DEATH NO LONGER A COFFIN

 

CHARACTERS

 

GLADYS                    Professional social worker, amateur psychical researcher

 

JANE                      GLADYS’s grown daughter

 

ARTHUR                    GLADYS’s deceased husband

 

 

***Note***               All filtered dialogue refers to speech recorded on tape.


1.  SOUND:               REEL-TO-REEL TAPE RECORDER REWINDS. PLAY BUTTON PRESSED. TAPE HISS.

 

2.  GLADYS:              (FILTER) Hello, this is Gladys speaking. Do I have any friends here with me tonight?

 

3.  SOUND:               TAPE HISS.

 

4.                        (FILTER) If I do, how many of you are there?

 

5.  SOUND:               TAPE HISS.

 

6.                       (FILTER) What is your world like?

 

7.  SOUND:               TAPE HISS.

 

8.                       (FILTER) What are you doing?

 

9.  SOUND:               TAPE HISS.

 

10.                      (FILTER) Where are you right now?

 

11. SOUND:               TAPE HISS. TAPE RECORDER SWITCHES OFF.

 

12.                      (DISGUSTED). Nothing. Not a word.

 

13. SOUND:               DOOR OPENS AND CLOSES IN OTHER ROOM.

 

14. JANE:                (OFF MIKE) Mama?

 

1.  GLADYS:              Oh! One moment, Jane!

 

2.  SOUND:               FOOTSTEPS CROSS FROM STUDY TO KITCHEN.

 

3.  GLADYS:              Jane, darling, how are you?

 

4.  JANE:                I’m fine, Mama. How are you?

 

5.  GLADYS:              Just fine. Like to have some coffee?

 

6.  JANE:                Sure, just one cup. I told Christa I wouldn’t be home late. I need to pick up some things for her birthday next week.

 

7.  SOUND:               PERCOLATOR CLATTERS ON STOVETOP.

 

8.                        What were you doing back there, Mama? Not working, I hope. It’s almost eight. You’ll wear yourself out.

 

9.  GLADYS:              (LAUGHING) I may be your mother, but that doesn’t make me old. Anyway, I wasn’t working. At least not on something for the office.

 

10. JANE:                What, then?

 

11. SOUND:               SILENCE.

 

12. JANE:                Mama, are you fooling with that tape recorder again?
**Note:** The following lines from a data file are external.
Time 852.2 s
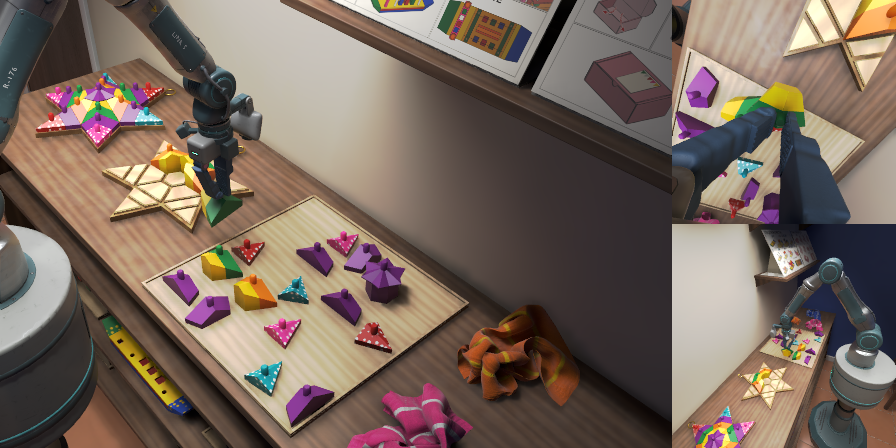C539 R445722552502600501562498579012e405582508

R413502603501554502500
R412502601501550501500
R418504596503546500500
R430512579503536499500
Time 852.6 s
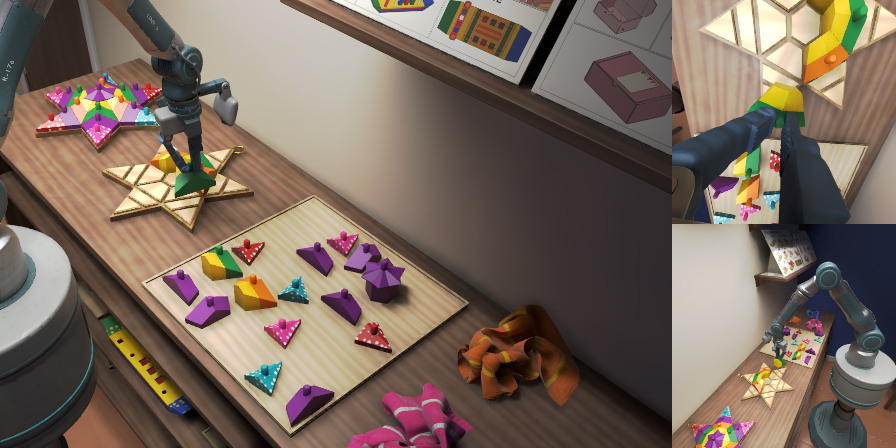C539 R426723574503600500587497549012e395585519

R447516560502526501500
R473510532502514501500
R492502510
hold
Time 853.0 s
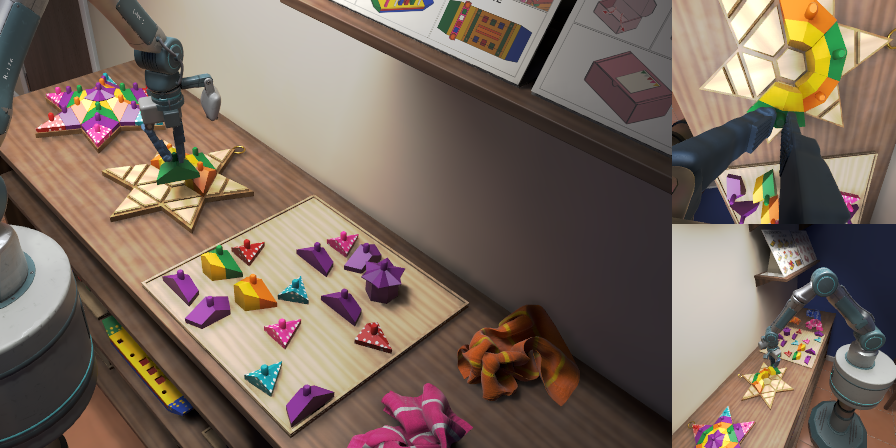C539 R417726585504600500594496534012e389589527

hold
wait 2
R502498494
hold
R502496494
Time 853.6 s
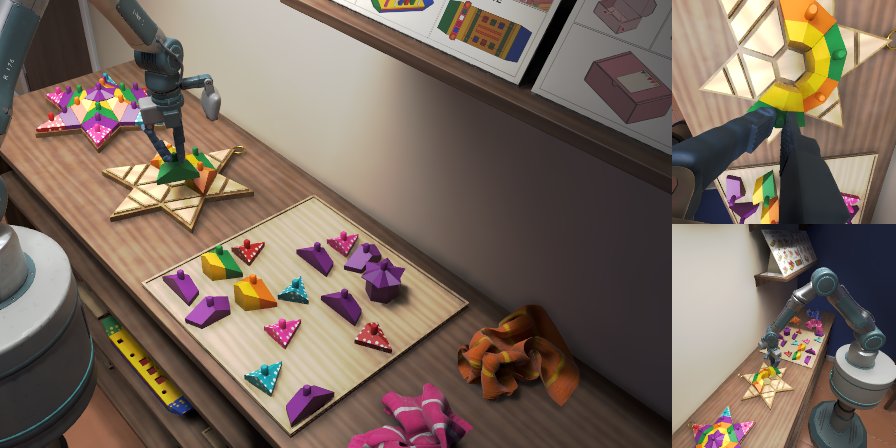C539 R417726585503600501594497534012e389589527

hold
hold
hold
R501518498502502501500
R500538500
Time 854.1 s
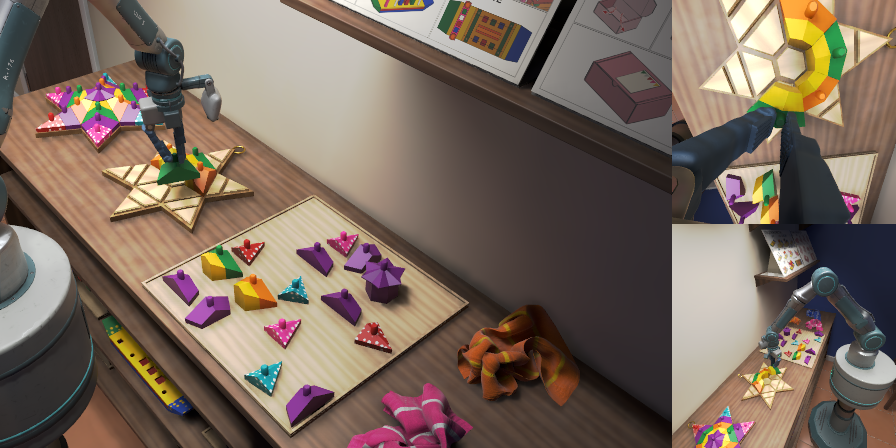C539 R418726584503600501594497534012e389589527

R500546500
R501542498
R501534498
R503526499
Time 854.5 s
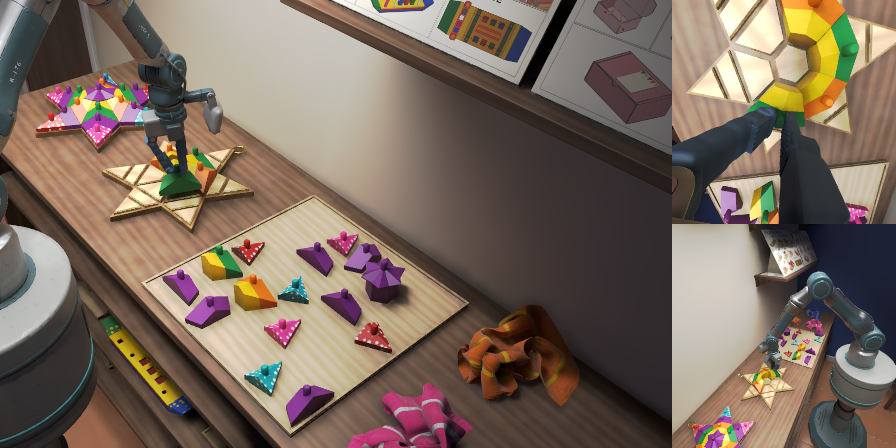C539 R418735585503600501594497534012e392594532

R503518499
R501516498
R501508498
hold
1.  GLADYS:              Jane, dear, couldn’t we give it a rest for one night?

 

2.  JANE:                We’ll give it a rest next week, at Christa’s party, how about that? Right now, I want to know why you insist on carrying out those experiments of yours.

 

3.  GLADYS:              Sometimes I’m not sure myself.

 

4.  JANE:                If anyone at the office finds out, they’ll throw a net over you.

 

5.  GLADYS:              It’s not all that bad. Plenty of people come home and drink themselves to sleep, do all kinds of things. I don’t see why I shouldn’t have a hobby.

 

6.  JANE:                You call sitting around talking to imaginary people a hobby?

 

7.  SOUND:               TENSE PAUSE. CLATTER OF CUPS AND SAUCERS. COFFEE BEING POURED.

 

8.                        Have you taken your pill yet tonight?

 

9.  GLADYS:              Pill?

 

10. JANE:                For Heaven’s sake, Mama. Your heart pill.

 

1.  GLADYS:              Oh. No, not yet.

 

2.  JANE:                I’ll get it.

 

3.  SOUND:               CHAIR SCRAPES AGAINST FLOOR. PILL BOTTLE RATTLES.

 

4.                        There. I wish you’d be more mindful of this. You know how important it is. The slightest shock could—

 

5.  GLADYS:              (TOP) I know.

 

6.  JANE:                Mama, are you alright? You seem forgetful lately. Distracted.

 

7.  GLADYS:              Yes, I’m alright.

 

8.  JANE:                Are you sure you wouldn’t rather come live with Christa and me?

 

9.  GLADYS:              Oh, spare me, Jane. I’m perfectly capable of looking after myself. Anyway, how would that look, a working woman mooching off her grown daughter?

 

 

1.  JANE:                No worse than someone coming here and seeing that contraption in your study. They’d ask why a social worker needs a dusty old reel-to-reel tape recorder taking up half her desk, and what would you tell them? (PAUSE) Well?

 

2.  GLADYS:              We’ve been through all this before, Jane. I don’t see why you keep asking.

 

3.  JANE:                Because I’m trying to understand.

 

4.  GLADYS:              Well, isn’t it fascinating? Think of it: the possibility that the human consciousness continues in some form after bodily death. Imagine what it could mean.

 

5.  JANE:                For who?

 

6.  GLADYS:              Well…for all of us. For humanity.

 

5.  JANE:                So that’s what you’re doing, is it? Saving humanity?

 

7.  SOUND:               SILENCE.

 

8.                        But why a tape recorder?

 

 

1.  GLADYS:              People all over the world have been writing about it. It has to do with the white noise it generates. Spirit voices use it to…well, to manifest themselves, somehow, so we can hear them. Researchers have recorded entire conversations. Short ones, of course, and the rhythms of the voices can sound slightly unnatural to our ears, but—

 

2.  JANE:                (TOP, SCOFFING) “Researchers.”

 

3.  GLADYS:              Well, if you’re going to mock it…

 

4.  SOUND:               PAUSE. CLINK OF SPOONS STIRRING COFFEE.

 

5.  JANE:                Is it Dad?

 

6.  SOUND:               SILENCE.

 

7.  JANE:                I knew it. It’s Dad, isn’t it? It’s 1981, Mama. The man’s been dead for two years. And anyway, of all the people you could try to bring back…

 

8.  GLADYS:              Really, Jane, that’s enough.

 

9.  JANE:                Haven’t you ever heard the phrase “Let sleeping dogs lie?” That man was worse than a dog, he was—

 

9.  SOUND:               SLAP. STUNNED SILENCE.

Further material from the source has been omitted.